Hematomas, epidural and subdural, require surgical decompression depending on the neurological status and elevation of ICP.
Contusion and DAI injuries usually require aggressive conservative treatment to prevent raised ICP and its complications.
Firstly, that includes elevation of the head of the bed to improve venous drainage; maintenance of PaO2 >100 mmHg and PaCO2 30-35 mmHg by adequate ventilation and oxygenation; use of the lowest possible AW pressures to avoid obstruction of venous drainage; keeping MAP at pre-intubation level.
Also manitol (or 3 % saline) in 20-30 min intervals is used to reduce ICP by reducing cerebral parenchymal cell water (although it is well known that afterwards drug enters CSF and increases ICP). This neuromuscular blocking drug reduces ICP by blocking the coughing reflex. Sedation by decreasing anxiety, fear and response to pain block the increase of ICP. Steroids reduce edema in traumatic brain injury, but their effect is much more beneficial in the setting of intracranial tumors.

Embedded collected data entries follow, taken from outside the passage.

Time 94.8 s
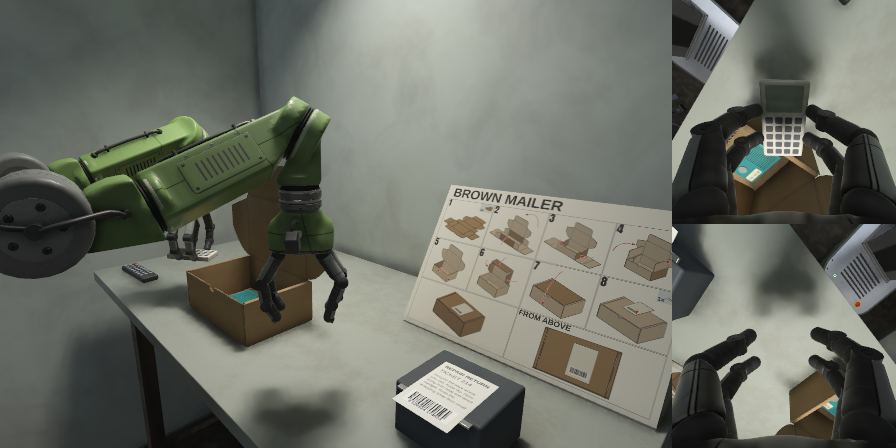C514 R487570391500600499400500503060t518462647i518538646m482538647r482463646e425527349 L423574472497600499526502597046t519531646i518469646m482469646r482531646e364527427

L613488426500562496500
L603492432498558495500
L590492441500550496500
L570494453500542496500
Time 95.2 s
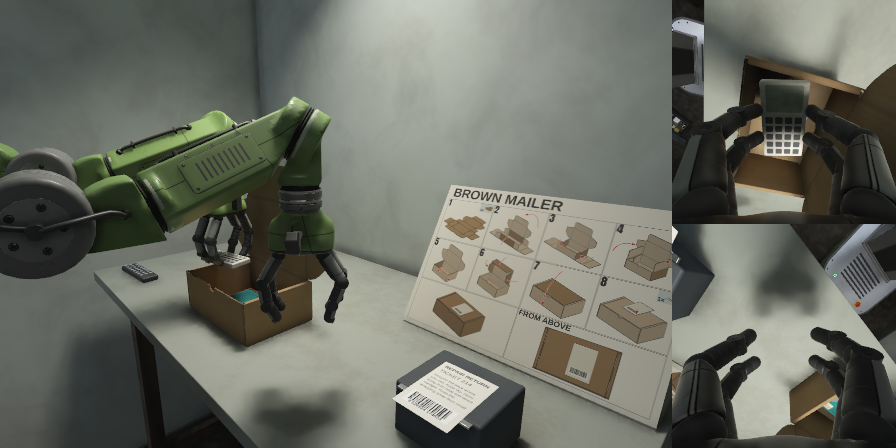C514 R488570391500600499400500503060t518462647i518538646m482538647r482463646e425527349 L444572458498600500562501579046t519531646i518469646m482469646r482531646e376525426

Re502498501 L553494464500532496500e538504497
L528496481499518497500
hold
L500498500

In 2016, the brain trauma foundation gave recommendations for specific treatment options and desired threshold values:
- Blood pressure thresholds should not exceed 100 mmHg for patients 50 to 69 years old or 110 mmHg or above for patients 15 to 49 or above 70 years as it is considered to decrease mortality and improve outcomes.

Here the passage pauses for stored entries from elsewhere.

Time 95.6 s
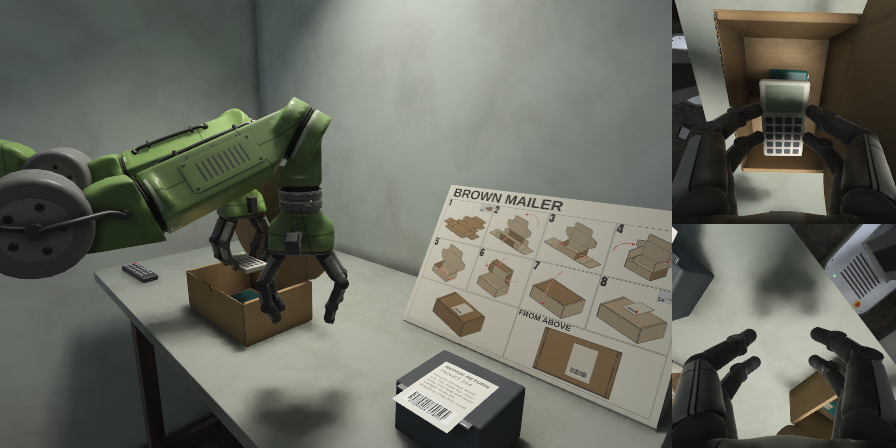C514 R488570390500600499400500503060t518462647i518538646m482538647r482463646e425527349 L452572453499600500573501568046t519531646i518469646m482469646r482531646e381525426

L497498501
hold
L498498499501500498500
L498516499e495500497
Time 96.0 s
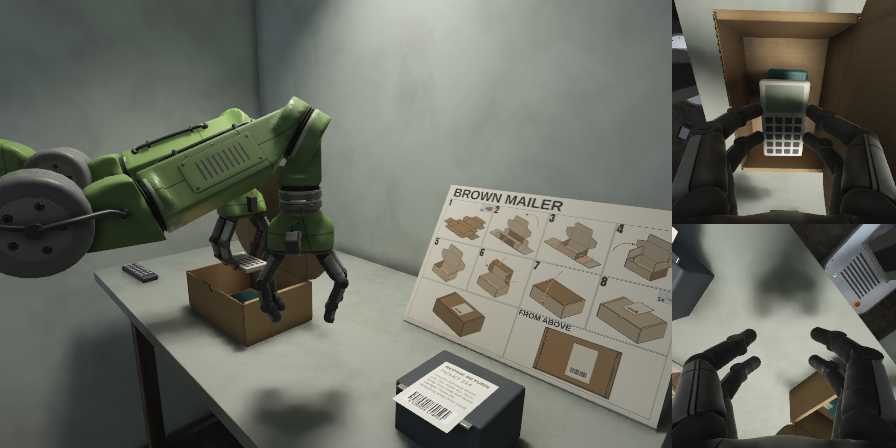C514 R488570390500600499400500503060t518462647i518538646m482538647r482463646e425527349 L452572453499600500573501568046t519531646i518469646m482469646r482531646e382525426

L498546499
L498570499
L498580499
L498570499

- Intracranial pressure thresholds: treading ICP higher than 22 mmHg is recommended because values above this level are associated with increased mortality.
- A combination of ICP values and clinical and brain CT findings may be used to make / alter management decisions.
- Cerebral perfusion pressure: recommended target CPP value for survival and adequate outcomes is 60 – 70 mmHg (although minimum optimal CPP threshold may depend upon the autoregulatory status of the patient).
- Avoiding aggressive attempts to maintain CPP higher than 70 mmHg with fluids and pressors because of the risk of adult respiratory failure.
- Advanced cerebral monitoring, such as jugular venous saturation lower than 50% may reduce mortality and improve outcomes.
Complications of Traumatic Brain Injury
Both mild and severe traumatic brain injury can lead to complications, the most common being post traumatic seizures. These frequently occur after severe TBI, communicative hydrocephalus, deep vein thrombosis that occurs in half of the patients, spasticity, gastrointestinal and genitourinary complications that present most common in sequels, post traumatic longstanding agitation and heterotopic ossification which are clinically significant in one fifth of the patients.